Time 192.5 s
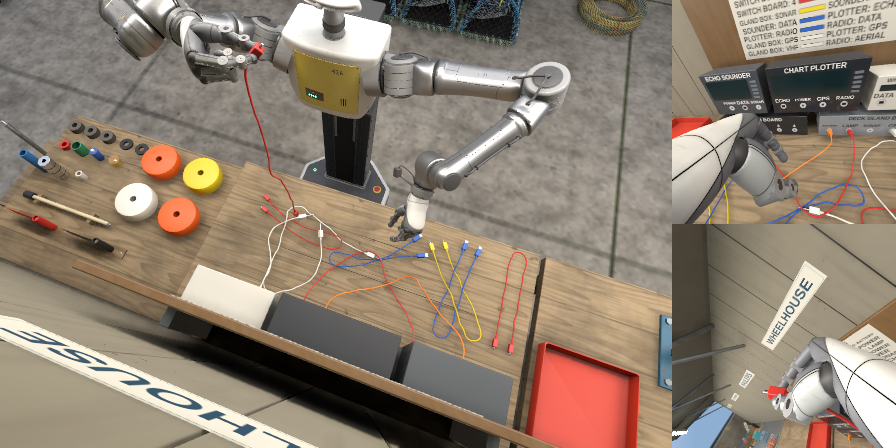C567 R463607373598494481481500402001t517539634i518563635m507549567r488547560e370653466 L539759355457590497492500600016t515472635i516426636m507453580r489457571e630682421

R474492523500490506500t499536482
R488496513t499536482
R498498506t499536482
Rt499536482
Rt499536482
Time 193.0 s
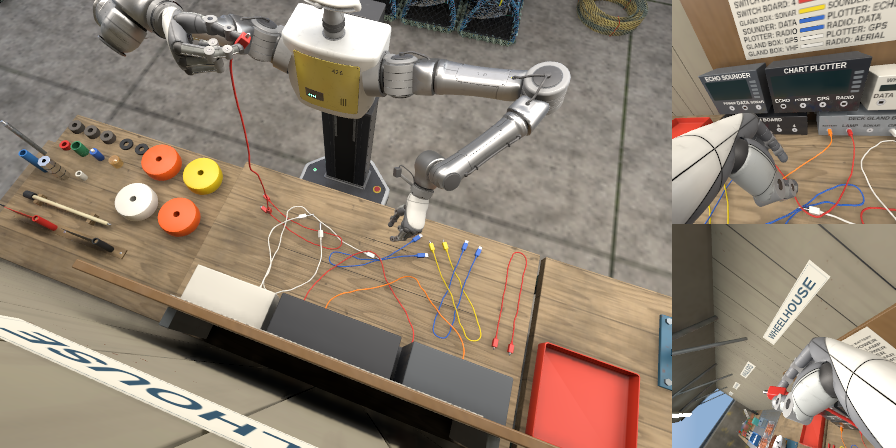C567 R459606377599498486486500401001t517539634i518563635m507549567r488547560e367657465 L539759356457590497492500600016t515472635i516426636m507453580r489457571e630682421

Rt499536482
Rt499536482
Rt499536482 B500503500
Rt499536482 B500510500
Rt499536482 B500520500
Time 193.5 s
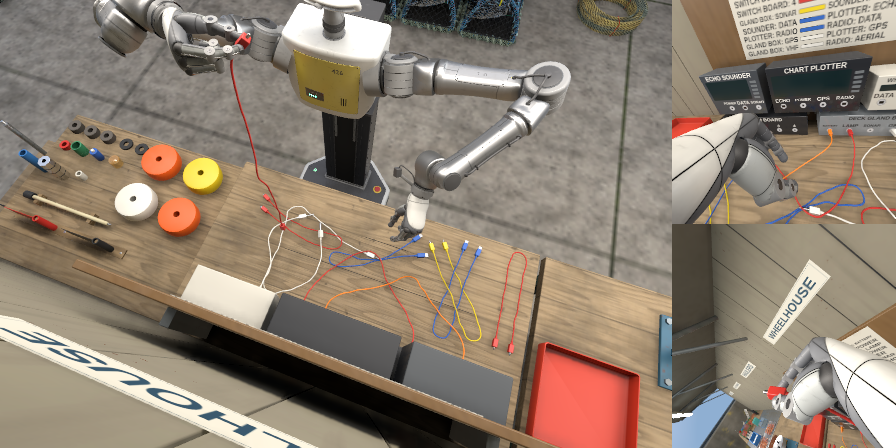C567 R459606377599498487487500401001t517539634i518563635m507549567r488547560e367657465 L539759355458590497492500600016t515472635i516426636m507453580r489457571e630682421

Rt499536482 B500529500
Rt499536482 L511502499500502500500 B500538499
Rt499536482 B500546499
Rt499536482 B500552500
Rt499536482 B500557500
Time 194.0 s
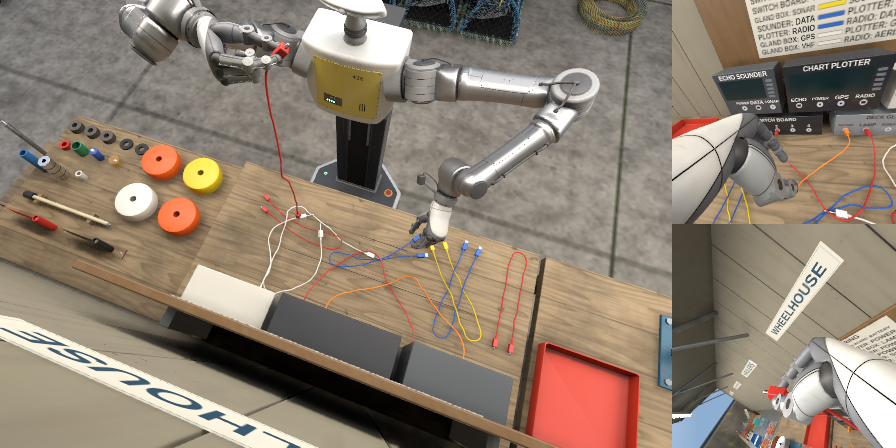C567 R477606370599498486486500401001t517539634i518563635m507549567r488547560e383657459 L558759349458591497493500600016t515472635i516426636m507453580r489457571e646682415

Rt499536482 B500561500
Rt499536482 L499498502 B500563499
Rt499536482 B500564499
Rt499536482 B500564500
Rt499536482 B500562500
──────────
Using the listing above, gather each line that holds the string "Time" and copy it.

Time 192.5 s
Time 193.0 s
Time 193.5 s
Time 194.0 s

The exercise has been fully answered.